Я поднял руку, прося его благосклонности, и надел маску. Пока костюмер укладывал волосы, снаружи зазвучали флейты и кифара, а Микон со своей башни просигналил: «Готов».
Анаксий целовал Антемиона на счастье, Крантор цеплял на себя доспехи Одиссея… Я помахал им на бегу и выскочил из уборной; на площадку за ее задней стеной, где мальчишка Микона уже ждал с крюком, прицепить меня к крану. Музыка стала громче, чтобы заглушить скрип машины; веревка у меня за спиной натянулась. Я схватил серебряный лук и повис в своей сбруе в позе полета.
И вот я взлетел из-за скены; стрела крана, с закрепленным на ней полотном, — небо в облаках, — поднялась и закрутилась на опоре… Морской шум в толпе затих; началась пьеса. Над Федриадами с криком кружил орел, покачиваясь в воздухе, как я. Стрела повернулась еще выше и в сторону, и музыка стихла: начинался мой монолог. И вот тут я услышал где-то совсем рядом что-то вроде щелчка и чуть-чуть опустился, толчком. В моем тросе лопнула прядь.
Сначала я подумал, что это просто захлест был на вороте. Микону я верил, трос совсем новый, и я решил больше об этом не думать. Но примерно через треть моего монолога то же самое повторилось. Никаких сомнения больше не было: я чувствовал, как рвался трос; а опустился на добрый дюйм.

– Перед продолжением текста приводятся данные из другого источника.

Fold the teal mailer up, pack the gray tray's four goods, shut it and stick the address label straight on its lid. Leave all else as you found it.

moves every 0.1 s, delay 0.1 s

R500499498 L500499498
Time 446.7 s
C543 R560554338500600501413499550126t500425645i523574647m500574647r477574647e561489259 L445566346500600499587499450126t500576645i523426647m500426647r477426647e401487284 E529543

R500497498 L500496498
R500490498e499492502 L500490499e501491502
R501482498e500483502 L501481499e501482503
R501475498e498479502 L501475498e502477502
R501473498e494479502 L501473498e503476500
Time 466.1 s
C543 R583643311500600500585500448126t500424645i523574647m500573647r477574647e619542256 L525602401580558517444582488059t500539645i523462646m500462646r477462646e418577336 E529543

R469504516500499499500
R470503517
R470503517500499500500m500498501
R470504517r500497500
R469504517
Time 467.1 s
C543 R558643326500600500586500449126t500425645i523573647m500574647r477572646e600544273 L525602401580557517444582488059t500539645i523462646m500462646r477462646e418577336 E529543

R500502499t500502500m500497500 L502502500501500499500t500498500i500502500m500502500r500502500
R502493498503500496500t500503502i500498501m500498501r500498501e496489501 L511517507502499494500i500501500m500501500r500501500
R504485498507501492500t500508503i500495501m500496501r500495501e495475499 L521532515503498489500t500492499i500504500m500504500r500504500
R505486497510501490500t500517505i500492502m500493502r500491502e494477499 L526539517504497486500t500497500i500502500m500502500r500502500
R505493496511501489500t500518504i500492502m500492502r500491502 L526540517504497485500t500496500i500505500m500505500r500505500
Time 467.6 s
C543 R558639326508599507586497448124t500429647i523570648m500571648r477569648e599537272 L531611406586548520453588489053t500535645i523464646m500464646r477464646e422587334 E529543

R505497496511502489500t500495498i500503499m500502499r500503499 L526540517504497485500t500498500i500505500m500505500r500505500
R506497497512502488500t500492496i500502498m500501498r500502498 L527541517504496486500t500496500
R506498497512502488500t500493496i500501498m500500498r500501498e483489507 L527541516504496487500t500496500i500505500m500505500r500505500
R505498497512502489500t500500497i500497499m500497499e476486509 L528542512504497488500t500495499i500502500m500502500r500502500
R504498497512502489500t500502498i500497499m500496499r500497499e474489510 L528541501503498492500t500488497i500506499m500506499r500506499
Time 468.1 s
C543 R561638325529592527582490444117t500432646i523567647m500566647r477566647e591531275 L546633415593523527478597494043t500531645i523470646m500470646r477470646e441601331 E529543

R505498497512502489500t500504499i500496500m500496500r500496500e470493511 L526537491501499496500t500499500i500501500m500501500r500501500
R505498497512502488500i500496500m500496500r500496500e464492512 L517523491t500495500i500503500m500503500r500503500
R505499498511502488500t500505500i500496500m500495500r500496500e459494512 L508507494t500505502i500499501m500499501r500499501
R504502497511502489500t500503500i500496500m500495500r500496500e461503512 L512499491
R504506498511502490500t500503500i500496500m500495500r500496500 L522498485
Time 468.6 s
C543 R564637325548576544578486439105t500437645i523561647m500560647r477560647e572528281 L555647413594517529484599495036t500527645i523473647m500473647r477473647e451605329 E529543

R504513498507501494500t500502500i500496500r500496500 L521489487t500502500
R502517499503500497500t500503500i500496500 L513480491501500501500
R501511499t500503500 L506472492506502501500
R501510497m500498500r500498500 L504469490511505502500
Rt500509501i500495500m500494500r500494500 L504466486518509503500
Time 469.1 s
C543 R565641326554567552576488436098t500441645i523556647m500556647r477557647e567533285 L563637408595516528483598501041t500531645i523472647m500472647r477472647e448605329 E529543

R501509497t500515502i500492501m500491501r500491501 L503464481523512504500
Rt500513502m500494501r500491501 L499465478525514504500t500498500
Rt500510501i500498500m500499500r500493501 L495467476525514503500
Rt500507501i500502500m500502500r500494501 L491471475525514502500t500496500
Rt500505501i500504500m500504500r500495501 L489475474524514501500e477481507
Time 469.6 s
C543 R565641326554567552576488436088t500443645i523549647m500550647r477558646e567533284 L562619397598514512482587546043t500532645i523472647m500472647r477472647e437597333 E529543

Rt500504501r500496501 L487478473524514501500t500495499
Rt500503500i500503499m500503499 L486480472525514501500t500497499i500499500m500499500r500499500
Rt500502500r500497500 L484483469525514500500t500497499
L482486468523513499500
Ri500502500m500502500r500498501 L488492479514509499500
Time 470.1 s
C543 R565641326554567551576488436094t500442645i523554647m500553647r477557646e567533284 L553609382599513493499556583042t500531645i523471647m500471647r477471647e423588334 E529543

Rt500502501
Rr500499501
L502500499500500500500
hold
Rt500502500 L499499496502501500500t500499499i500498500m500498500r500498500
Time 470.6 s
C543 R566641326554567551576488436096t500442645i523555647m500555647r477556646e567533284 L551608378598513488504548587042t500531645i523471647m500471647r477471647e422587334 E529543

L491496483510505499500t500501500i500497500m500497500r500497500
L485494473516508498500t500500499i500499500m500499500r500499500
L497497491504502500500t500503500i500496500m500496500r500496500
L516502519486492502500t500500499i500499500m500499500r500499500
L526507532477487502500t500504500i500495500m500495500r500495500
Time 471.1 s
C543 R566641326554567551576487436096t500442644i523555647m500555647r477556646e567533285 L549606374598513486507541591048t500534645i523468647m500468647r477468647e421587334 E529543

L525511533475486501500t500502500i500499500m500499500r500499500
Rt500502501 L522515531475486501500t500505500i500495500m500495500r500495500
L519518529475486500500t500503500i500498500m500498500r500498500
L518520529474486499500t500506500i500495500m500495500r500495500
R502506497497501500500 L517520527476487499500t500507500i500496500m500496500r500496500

… Зевса эгида, сраженья несущая…
Я слышал, что продолжаю свой монолог, но в голове стучало: «Трос порезан… Мидий… лететь, как с крыши трехэтажной… на камень…»
… Если черный орел свои крылья сложил,Чтобы пасть на тебя, — где спасенье найдешь?…
Мудрые слова. Они так и шли из-под маски, каждая строка тащила за собой следующую. Две пряди уже накрылись, а сколько еще осталось? Когда останется последняя, она с моим весом долго не продержится…
… Потому что я Феб, лучник солнечных стрел,И язык мой всегда безупречно правдив…
Отличные слова. Но, произнося их, я будто слышал, как заверещу сейчас: «Спасите! Спасите! Опускайте меня!» — и как весь театр грохнет хохотом; таким, что он будет всю жизнь в ушах у меня греметь, даже если семьдесят лет протяну. И ведь, скорее всего, всё равно уже поздно; так что не стоит завершать карьеру детским визгом на качелях, пусть лучше меня запомнят по-другому… Орел, кружившийся над утесами, вдруг закричал: «Йя-а-а!»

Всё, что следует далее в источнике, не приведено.